Background: Treatment room with 4 beds, no monitors. Ideally this room is used for fast track, MSK and lacerations. However lately it has been another room to hold admitted patients who are not sick enough to be directly by the nurses’ station in a monitored bed.
The night I was there was LOL night (lol=little old lady), where most had fallen and needed various pain workups. One had fallen a WEEK prior, but wanted pain control. This particular lady was elderly, from a nursing home, had fallen a week ago, and surprisingly instead of sending her to Emerg on that day, they properly assessed her, determined she was ok, and didn’t send her in. However the family a week later stated that she said she was in more pain than normal (she has chronic pain) and they wanted her assessed. Into Emerg she went. This lady was already on TWO 250mcg fentenyl patches, plus Dilauded for breakthrough pain. AND SHE WAS STILL COMPLAINING OF PAIN. Medically there was nothing wrong with her, she needed to have her pain meds changed, and to have attention so she would stop whining. I think the nursing home staff got so tired of her whining that she was in pain that they called the doc, and over time they would steadily increase her pain meds. The amount of narcotics she was on could tranquilize a horse. But her vitals were stable, and her pupils weren’t that pinpoint, and when she wasn’t whining, she rested in no apparent distress.

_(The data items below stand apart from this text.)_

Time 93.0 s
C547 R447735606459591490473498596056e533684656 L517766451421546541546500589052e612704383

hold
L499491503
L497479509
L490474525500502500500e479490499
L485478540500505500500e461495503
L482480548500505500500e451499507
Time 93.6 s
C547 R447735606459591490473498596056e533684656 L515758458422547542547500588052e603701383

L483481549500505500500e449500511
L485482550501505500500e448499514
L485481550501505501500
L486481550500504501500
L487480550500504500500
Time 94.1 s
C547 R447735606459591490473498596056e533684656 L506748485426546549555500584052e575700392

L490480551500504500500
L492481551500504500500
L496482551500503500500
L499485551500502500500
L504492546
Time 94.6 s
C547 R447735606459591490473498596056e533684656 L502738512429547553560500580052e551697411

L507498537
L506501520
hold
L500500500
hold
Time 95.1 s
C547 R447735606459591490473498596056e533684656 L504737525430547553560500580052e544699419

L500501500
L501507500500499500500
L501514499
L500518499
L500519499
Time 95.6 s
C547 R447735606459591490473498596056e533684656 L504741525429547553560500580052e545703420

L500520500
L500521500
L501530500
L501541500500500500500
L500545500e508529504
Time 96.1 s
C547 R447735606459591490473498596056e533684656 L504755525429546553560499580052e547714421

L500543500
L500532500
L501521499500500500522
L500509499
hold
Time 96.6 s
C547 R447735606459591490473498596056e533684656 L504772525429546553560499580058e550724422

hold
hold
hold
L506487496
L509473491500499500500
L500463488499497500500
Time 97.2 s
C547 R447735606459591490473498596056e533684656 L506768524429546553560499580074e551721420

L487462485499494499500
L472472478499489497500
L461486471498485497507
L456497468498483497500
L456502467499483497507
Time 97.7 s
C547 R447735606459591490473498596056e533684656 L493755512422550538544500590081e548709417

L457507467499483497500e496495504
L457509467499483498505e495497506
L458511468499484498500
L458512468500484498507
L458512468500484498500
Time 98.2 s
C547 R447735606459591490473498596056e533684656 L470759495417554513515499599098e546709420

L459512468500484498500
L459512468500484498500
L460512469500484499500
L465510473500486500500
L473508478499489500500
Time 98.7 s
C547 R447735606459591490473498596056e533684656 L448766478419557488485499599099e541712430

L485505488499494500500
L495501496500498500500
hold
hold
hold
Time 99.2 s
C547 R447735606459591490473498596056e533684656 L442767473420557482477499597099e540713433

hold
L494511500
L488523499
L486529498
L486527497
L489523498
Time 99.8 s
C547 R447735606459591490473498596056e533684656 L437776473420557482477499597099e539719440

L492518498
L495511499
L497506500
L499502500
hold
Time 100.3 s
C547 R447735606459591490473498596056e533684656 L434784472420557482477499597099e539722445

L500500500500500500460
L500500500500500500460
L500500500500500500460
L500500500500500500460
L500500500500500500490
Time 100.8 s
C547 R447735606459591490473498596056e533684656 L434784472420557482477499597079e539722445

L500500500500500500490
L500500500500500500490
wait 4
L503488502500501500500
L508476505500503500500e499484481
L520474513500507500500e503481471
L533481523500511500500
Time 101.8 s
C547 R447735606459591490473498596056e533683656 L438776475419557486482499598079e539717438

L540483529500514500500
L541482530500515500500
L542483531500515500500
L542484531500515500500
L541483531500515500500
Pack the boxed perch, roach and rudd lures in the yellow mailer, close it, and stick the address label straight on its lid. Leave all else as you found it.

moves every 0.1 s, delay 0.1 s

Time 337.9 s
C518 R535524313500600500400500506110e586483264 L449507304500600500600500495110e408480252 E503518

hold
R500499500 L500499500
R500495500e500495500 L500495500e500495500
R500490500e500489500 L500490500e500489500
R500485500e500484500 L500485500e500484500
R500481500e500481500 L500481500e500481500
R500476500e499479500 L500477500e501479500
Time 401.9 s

This lady was one of those patients that if you went to do vitals on her, or draw blood, she would keep you in that room for 30-45 minutes and suck you dry of all your nursing-type caring. “can you do this for me can you do that for me, and o my leg hurts, and I think I have to go to the washroom, and I need something to drink, and o I’m in such pain is there anything you can give me”. I’m thinking that her MD must be the sugardaddy of drug dispensers for the amount of narcotics this lady received. No wonder she was complaining of 9/10 stomach discomfort. She was completely FOS.
She drained me dry, and I had 3 other patients to look after.